У нас была особая часть, даже форма одежды была черная.
Мы еще смеялись, как бы нас с эсэсовцами не спутали».
Сразу по окончании войны бригада была размещена в одном из маленьких немецких городков. Вернее, в руинах, что от него остались. Сами кое‑как расположились в подвалах зданий, а вот помещения для столовой не было.
И командир бригады, молодой полковник, распорядился сбивать столы из щитов и ставить временную столовую прямо на площади городка.
«И вот первый мирный обед.
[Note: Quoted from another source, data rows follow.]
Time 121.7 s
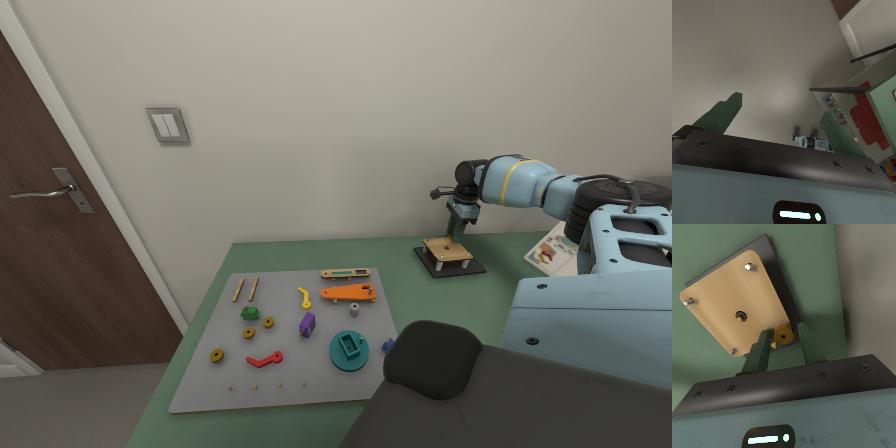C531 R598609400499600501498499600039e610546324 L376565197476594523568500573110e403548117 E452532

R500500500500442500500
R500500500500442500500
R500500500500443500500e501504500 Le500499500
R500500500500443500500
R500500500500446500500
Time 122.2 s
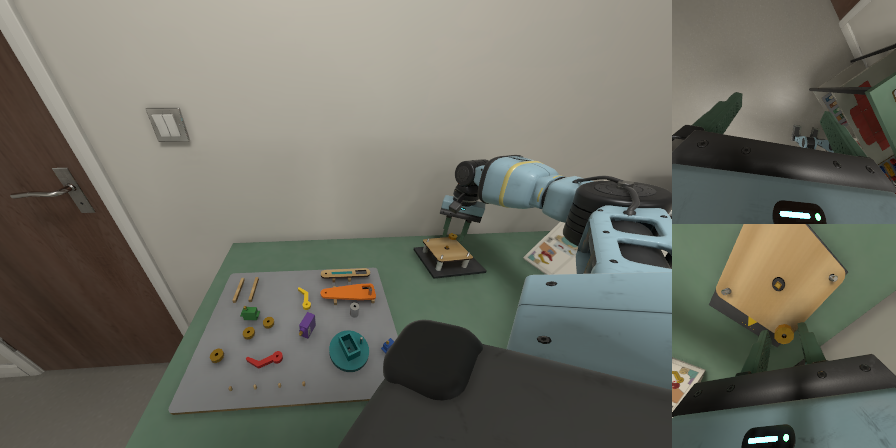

Полевые кухни, повара, все, как обычно, но солдаты сидят не на земле или на танке, а, как положено, за столами.
Только начали обедать, и вдруг из всех этих руин, подвалов, щелей, как тараканы, начали выползать немецкие дети.
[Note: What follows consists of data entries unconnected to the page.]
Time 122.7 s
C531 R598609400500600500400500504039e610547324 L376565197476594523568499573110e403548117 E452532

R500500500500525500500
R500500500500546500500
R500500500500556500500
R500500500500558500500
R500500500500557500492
Кто‑то стоит, а кто‑то уже и стоять от голода не может.
Стоят и смотрят на нас, как собаки.
И не знаю, как это получилось, но я своей простреленной рукой взял хлеб и сунул в карман, смотрю тихонько, а все наши ребята, не поднимая глаз друга на друга, делают то же самое».
А потом они кормили немецких детей, отдавали все, что только можно было каким‑то образом утаить от обеда, сами еще вчерашние дети, которых совсем недавно, не дрогнув, насиловали, сжигали, расстреливали отцы этих немецких детей на захваченной ими нашей земле.
Командир бригады, Герой Советского Союза, родителей которого, как и всех других евреев маленького белорусского городка, каратели живыми закопали в землю, имел полное право, как моральное, так и военное, залпами отогнать немецких «выродков» от своих танкистов.
Они объедали его солдат, понижали их боеспособность, многие из этих детей были еще и больны и могли распространить заразу среди личного состава.
Но полковник, вместо того чтобы стрелять, приказал увеличить норму расхода продуктов.
И немецких детей по приказу еврея кормили вместе с его солдатами.